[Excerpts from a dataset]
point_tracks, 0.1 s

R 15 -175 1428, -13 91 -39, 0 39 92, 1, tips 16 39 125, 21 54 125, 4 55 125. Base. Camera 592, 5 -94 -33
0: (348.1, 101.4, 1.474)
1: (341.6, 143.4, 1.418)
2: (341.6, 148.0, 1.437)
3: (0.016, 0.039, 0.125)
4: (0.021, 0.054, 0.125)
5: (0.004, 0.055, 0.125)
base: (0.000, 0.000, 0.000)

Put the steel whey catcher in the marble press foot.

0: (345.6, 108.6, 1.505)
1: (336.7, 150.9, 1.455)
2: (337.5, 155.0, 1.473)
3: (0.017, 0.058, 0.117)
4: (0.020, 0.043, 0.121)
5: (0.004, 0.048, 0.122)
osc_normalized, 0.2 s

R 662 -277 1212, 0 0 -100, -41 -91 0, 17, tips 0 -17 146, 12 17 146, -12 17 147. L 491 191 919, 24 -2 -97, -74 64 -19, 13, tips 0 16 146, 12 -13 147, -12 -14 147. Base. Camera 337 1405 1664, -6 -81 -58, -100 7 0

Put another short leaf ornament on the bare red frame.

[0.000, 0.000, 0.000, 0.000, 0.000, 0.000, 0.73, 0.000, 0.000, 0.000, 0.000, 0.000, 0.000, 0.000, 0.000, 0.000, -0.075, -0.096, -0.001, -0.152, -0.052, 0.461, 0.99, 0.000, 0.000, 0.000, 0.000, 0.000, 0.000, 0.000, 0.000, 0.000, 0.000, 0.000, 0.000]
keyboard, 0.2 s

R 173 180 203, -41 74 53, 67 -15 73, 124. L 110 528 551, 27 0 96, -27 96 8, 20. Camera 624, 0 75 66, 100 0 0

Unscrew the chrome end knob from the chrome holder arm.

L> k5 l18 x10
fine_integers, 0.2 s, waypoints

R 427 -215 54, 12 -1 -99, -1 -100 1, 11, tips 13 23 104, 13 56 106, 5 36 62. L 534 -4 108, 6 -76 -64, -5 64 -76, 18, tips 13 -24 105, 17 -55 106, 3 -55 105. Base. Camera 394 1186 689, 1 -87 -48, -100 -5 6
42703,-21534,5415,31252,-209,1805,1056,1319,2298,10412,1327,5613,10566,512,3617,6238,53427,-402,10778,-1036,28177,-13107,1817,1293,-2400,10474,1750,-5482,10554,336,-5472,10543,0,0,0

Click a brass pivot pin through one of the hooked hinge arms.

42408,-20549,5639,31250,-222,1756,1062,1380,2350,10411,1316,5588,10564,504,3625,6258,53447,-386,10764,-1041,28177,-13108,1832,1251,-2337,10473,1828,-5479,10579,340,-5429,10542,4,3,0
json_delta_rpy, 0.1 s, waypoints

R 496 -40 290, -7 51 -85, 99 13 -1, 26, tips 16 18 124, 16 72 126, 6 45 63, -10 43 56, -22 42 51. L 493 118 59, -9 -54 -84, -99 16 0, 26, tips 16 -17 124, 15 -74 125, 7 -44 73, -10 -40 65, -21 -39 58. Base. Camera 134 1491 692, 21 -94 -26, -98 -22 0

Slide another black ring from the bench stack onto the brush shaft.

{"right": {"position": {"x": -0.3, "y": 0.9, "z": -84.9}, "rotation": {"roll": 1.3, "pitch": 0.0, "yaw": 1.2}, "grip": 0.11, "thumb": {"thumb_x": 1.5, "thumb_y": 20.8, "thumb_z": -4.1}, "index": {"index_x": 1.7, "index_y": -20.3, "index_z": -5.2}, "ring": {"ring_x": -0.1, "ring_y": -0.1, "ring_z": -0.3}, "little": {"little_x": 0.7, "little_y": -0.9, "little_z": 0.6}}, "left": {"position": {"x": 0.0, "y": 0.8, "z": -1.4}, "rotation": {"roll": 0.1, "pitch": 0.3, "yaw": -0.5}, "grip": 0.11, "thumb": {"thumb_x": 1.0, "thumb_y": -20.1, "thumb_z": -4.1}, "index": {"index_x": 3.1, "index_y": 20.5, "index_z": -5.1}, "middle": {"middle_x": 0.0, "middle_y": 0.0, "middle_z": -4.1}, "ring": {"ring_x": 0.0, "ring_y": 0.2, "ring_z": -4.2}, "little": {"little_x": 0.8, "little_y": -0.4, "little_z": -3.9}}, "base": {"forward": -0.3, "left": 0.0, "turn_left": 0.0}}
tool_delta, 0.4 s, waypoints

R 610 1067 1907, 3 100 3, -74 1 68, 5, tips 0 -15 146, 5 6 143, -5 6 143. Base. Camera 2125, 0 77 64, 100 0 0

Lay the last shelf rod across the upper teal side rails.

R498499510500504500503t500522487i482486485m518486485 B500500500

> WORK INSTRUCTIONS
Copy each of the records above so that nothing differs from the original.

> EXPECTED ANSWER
point_tracks, 0.1 s

R 15 -175 1428, -13 91 -39, 0 39 92, 1, tips 16 39 125, 21 54 125, 4 55 125. Base. Camera 592, 5 -94 -33
0: (348.1, 101.4, 1.474)
1: (341.6, 143.4, 1.418)
2: (341.6, 148.0, 1.437)
3: (0.016, 0.039, 0.125)
4: (0.021, 0.054, 0.125)
5: (0.004, 0.055, 0.125)
base: (0.000, 0.000, 0.000)

Put the steel whey catcher in the marble press foot.

0: (345.6, 108.6, 1.505)
1: (336.7, 150.9, 1.455)
2: (337.5, 155.0, 1.473)
3: (0.017, 0.058, 0.117)
4: (0.020, 0.043, 0.121)
5: (0.004, 0.048, 0.122)
osc_normalized, 0.2 s

R 662 -277 1212, 0 0 -100, -41 -91 0, 17, tips 0 -17 146, 12 17 146, -12 17 147. L 491 191 919, 24 -2 -97, -74 64 -19, 13, tips 0 16 146, 12 -13 147, -12 -14 147. Base. Camera 337 1405 1664, -6 -81 -58, -100 7 0

Put another short leaf ornament on the bare red frame.

[0.000, 0.000, 0.000, 0.000, 0.000, 0.000, 0.73, 0.000, 0.000, 0.000, 0.000, 0.000, 0.000, 0.000, 0.000, 0.000, -0.075, -0.096, -0.001, -0.152, -0.052, 0.461, 0.99, 0.000, 0.000, 0.000, 0.000, 0.000, 0.000, 0.000, 0.000, 0.000, 0.000, 0.000, 0.000]
keyboard, 0.2 s

R 173 180 203, -41 74 53, 67 -15 73, 124. L 110 528 551, 27 0 96, -27 96 8, 20. Camera 624, 0 75 66, 100 0 0

Unscrew the chrome end knob from the chrome holder arm.

L> k5 l18 x10
fine_integers, 0.2 s, waypoints

R 427 -215 54, 12 -1 -99, -1 -100 1, 11, tips 13 23 104, 13 56 106, 5 36 62. L 534 -4 108, 6 -76 -64, -5 64 -76, 18, tips 13 -24 105, 17 -55 106, 3 -55 105. Base. Camera 394 1186 689, 1 -87 -48, -100 -5 6
42703,-21534,5415,31252,-209,1805,1056,1319,2298,10412,1327,5613,10566,512,3617,6238,53427,-402,10778,-1036,28177,-13107,1817,1293,-2400,10474,1750,-5482,10554,336,-5472,10543,0,0,0

Click a brass pivot pin through one of the hooked hinge arms.

42408,-20549,5639,31250,-222,1756,1062,1380,2350,10411,1316,5588,10564,504,3625,6258,53447,-386,10764,-1041,28177,-13108,1832,1251,-2337,10473,1828,-5479,10579,340,-5429,10542,4,3,0
json_delta_rpy, 0.1 s, waypoints

R 496 -40 290, -7 51 -85, 99 13 -1, 26, tips 16 18 124, 16 72 126, 6 45 63, -10 43 56, -22 42 51. L 493 118 59, -9 -54 -84, -99 16 0, 26, tips 16 -17 124, 15 -74 125, 7 -44 73, -10 -40 65, -21 -39 58. Base. Camera 134 1491 692, 21 -94 -26, -98 -22 0

Slide another black ring from the bench stack onto the brush shaft.

{"right": {"position": {"x": -0.3, "y": 0.9, "z": -84.9}, "rotation": {"roll": 1.3, "pitch": 0.0, "yaw": 1.2}, "grip": 0.11, "thumb": {"thumb_x": 1.5, "thumb_y": 20.8, "thumb_z": -4.1}, "index": {"index_x": 1.7, "index_y": -20.3, "index_z": -5.2}, "ring": {"ring_x": -0.1, "ring_y": -0.1, "ring_z": -0.3}, "little": {"little_x": 0.7, "little_y": -0.9, "little_z": 0.6}}, "left": {"position": {"x": 0.0, "y": 0.8, "z": -1.4}, "rotation": {"roll": 0.1, "pitch": 0.3, "yaw": -0.5}, "grip": 0.11, "thumb": {"thumb_x": 1.0, "thumb_y": -20.1, "thumb_z": -4.1}, "index": {"index_x": 3.1, "index_y": 20.5, "index_z": -5.1}, "middle": {"middle_x": 0.0, "middle_y": 0.0, "middle_z": -4.1}, "ring": {"ring_x": 0.0, "ring_y": 0.2, "ring_z": -4.2}, "little": {"little_x": 0.8, "little_y": -0.4, "little_z": -3.9}}, "base": {"forward": -0.3, "left": 0.0, "turn_left": 0.0}}
tool_delta, 0.4 s, waypoints

R 610 1067 1907, 3 100 3, -74 1 68, 5, tips 0 -15 146, 5 6 143, -5 6 143. Base. Camera 2125, 0 77 64, 100 0 0

Lay the last shelf rod across the upper teal side rails.

R498499510500504500503t500522487i482486485m518486485 B500500500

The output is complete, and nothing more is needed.